8 golos em 8 jogos no Cracovia — números que viajam para casa mais depressa do que ele. No Zaragoza alguém atualiza uma folha de cálculo todas as segundas, e cada semana lê-se melhor.
Não foi por futebol e todos os que viram sabem-no. Dois homens que no sábado têm de jogar juntos disseram esta semana no Zaragoza coisas que levam mais de uma semana a retirar.
O Zaragoza perguntou e o Standard Liege disse que não sem discutir um valor. É a resposta menos ambígua do futebol, e a que os clubes mais vezes voltam para testar.
«Aqui ninguém está acima de levar um raspanete.» Não se disse nenhum nome, mas o balneário sabe contar, e quem estava a ouvir também.
Plantel31/08/2026
14 caras novas e o Zaragoza ainda se está a conhecer
Um plantel reconstruído num único mercado paga-o numa moeda que ninguém orça. O futebol não é pior do que a soma dos jogadores: é pior do que a soma dos jogadores que já jogaram juntos.
O banco31/08/2026
O veredicto do treinador
“A culpa é minha. Sou eu que escolho a equipa e escolhi mal.” Os treinadores dizem isto quando o sentem e quando precisam que se veja que o dizem, e depois do 1‑3 Andrés Cabrera saiu da sala antes que alguém pudesse perguntar qual dos dois casos era.
7.74, 1 na ficha e a comédia muito própria de um jogador da linha defensiva a festejar como quem faz isto todas as semanas. Não faz, e é exatamente por isso que o estádio reagiu como reagiu.
As condições foram oferecidas e recusadas. Se foi o salário, a função ou a cidade, no KV Oostende ninguém diz, e no Zaragoza ninguém gosta de estar a adivinhar.
Pablo Insua e um colega pegaram-se, e não foi por causa de futebol. Os centros de treinos são sítios pequenos, e uma época longa torna-os mais pequenos ainda.
Plantel24/08/2026
Uma transferência que Manuel Tasso teria feito de graça
Há uma versão de cada carreira em que o jogador acaba onde escolheu e não onde o escolheram. Manuel Tasso está a viver essa versão no Zaragoza, e costuma notar-se no primeiro mês.
Plantel24/08/2026
Toni Moya desentende-se com um colega por causa das exigências
A discussão mais antiga de qualquer balneário e a única que é mesmo sobre futebol: um acha que o outro não põe o suficiente. É também a zanga que um treinador, em privado, não lamenta que tenha acontecido.
Perguntou-se ao Club America se o emprestaria. Os empréstimos acertam-se depressa ou não se acertam, e este será uma coisa ou outra até ao fim de semana.
O Zaragoza ofereceu $16.0M; o Girona disse que nem perto. Ao treinador dirão que o dinheiro continua lá para o jogador certo, que é o que se diz aos treinadores.

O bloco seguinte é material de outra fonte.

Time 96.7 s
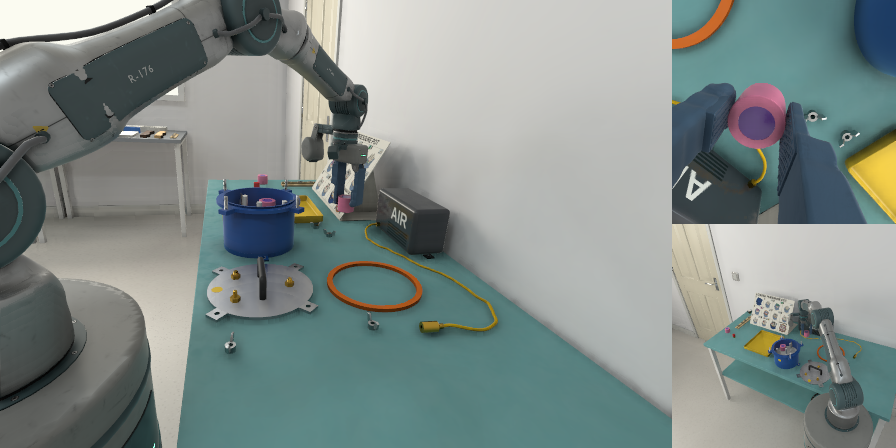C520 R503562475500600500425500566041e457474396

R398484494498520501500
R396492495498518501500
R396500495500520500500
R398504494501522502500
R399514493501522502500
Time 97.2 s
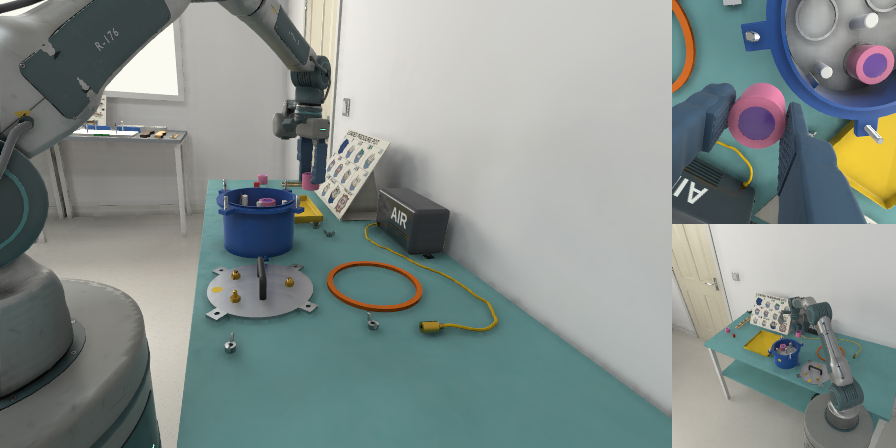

O Zaragoza foi ao Belgrano com uma proposta, e os adeptos foram à internet com uma opinião sobre ela. Se alguma das duas muda alguma coisa, decide o clube vendedor.
As condições foram oferecidas e recusadas. Se foi o salário, a função ou a cidade, no Venezia ninguém diz, e no Zaragoza ninguém gosta de estar a adivinhar.
Não foi por futebol e todos os que viram sabem-no. Dois homens que no sábado têm de jogar juntos disseram esta semana no Zaragoza coisas que levam mais de uma semana a retirar.
A formação existe exatamente para esta manhã. Jan Ruiz passou por todos os escalões do clube e tem agora um número de equipa principal; os mais orgulhosos do edifício serão os que o treinaram aos doze anos.
A formação existe exatamente para esta manhã. Manuel Sánchez passou por todos os escalões do clube e tem agora um número de equipa principal; os mais orgulhosos do edifício serão os que o treinaram aos doze anos.
Não há verba, não há apresentação, não há empresário na escadaria. Jon Romero está neste clube desde miúdo e faz agora parte, formalmente, do plantel principal — o que, para um leitor local, vale mais do que qualquer contratação.
Os clubes gastam fortunas à procura de jogadores e de vez em quando encontram um ao fundo do corredor. Javier Suárez é isso, e a receção na sua primeira aparição será de outra natureza que a de qualquer reforço.